Once a private in the Continental army, later a comb-maker and manager of a general store in New Haven, Connecticut, Read was only the second American composer to put out a collection of his own music (after William Billings). This work, The American Singing Book (1785), went through five printings in the years immediately following: unusually successful for its day, making him by number of printings the most popular composer in the nation. This doesn't even count the number of published compilations of Vtunes that used his works (not always with his permission); "Sherburne", a 1785 tune originally from the American Singing Book, appeared over seventy times in print before 1810.

Read made his living by compiling and publishing tunebooks himself (which often contained his original works as well), including The Columbian Harmonist (three volumes: 1793, 1794, 1795, revised 1800) and The New Haven Collection of Sacred Music (1818). An Introduction to Psalmody (1790) was not a tunebook – in fact, it contained no music whatsoever, but was rather a pamphlet to instruct aspiring composers. The first music magazine in America was published by Read as well. He and Amos Doolittle (one of whose tunebooks contained Read's first published work) produced 12 issues of The American Musical Magazine from 1786 through 1787.

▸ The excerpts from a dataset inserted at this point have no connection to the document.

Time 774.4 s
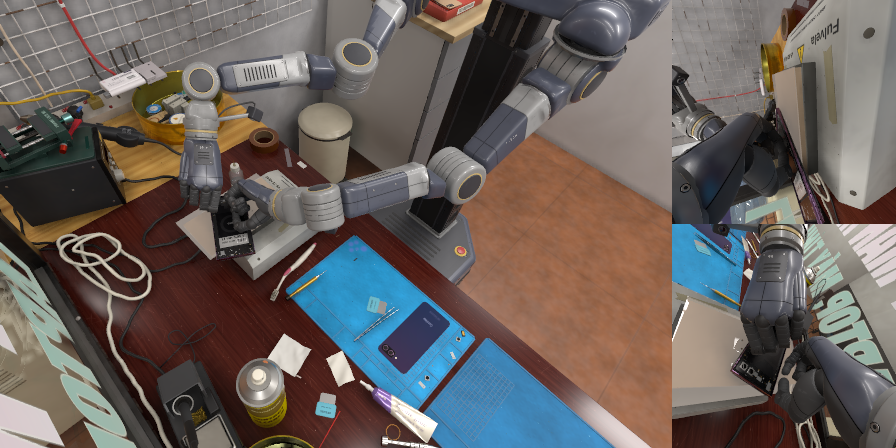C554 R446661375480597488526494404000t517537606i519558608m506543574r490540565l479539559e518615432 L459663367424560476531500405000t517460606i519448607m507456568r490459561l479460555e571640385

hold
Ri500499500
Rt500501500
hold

Read was influenced by the practices in European music in his later years, and later repudiated the compositions in the style that he exemplified and helped define. Three of the six works of his in the 1818 New Haven Collection were "corrected" to more closely conform to European standards before reprinting in that volume; his later manuscripts are works imitating the styles of European devotional music.

Several of Read's tunes, such as "Greenwich", "Windham", and "Sherburne", are still sung in American churches; in addition to those tunes, "judgment", "Lisbon", "Russia", "Stafford", "Windham", and "Winter" appear in The Core Repertory of Early American Psalmody, a scholarly anthology of the 101 most often reprinted sacred tunes in pre-1810 America, as compiled by Richard Crawford. His work is also popular among Sacred Harp singers; eleven of his tunes appear in The Sacred Harp, 1991 Edition. During the 19th and 20th centuries, Read was one of the favorite composers performed by the Stoughton Musical Society. There are fourteen of his tunes in The Stoughton Musical Society's Centennial Collection of Sacred Music, reprinted in 1980, with a new Introduction by Roger L. Hall.

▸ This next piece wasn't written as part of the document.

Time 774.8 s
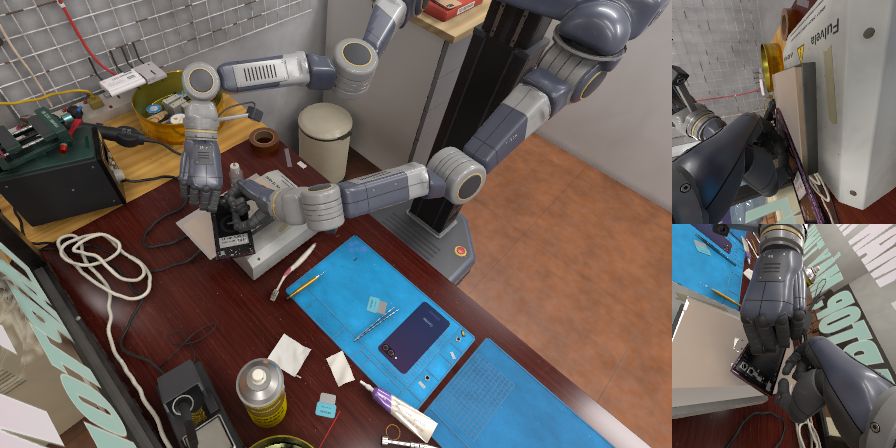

Read's surviving writings and portrait may be found today at the New Haven Museum and Historical Society in New Haven, Connecticut.

[edit] Example

"Windham" is a 1785 song by Daniel Read, and one of his best-known works.

Verse 2, 3 and 4 follow. V 2 Deny thyself and take thy cross, Is the Redeemers great command; Nature must count her gold but dross, If she would gain this heavenly land. V 3 The fearful soul that tires and faints, And walks the ways of God no more, Is but esteemed almost a saint, And makes his own destruction sure. V 4 Lord, Let not all my hopes be vain, Create my heart entirely new, Which hypocrites could ne'er attain, Which false apostates never knew.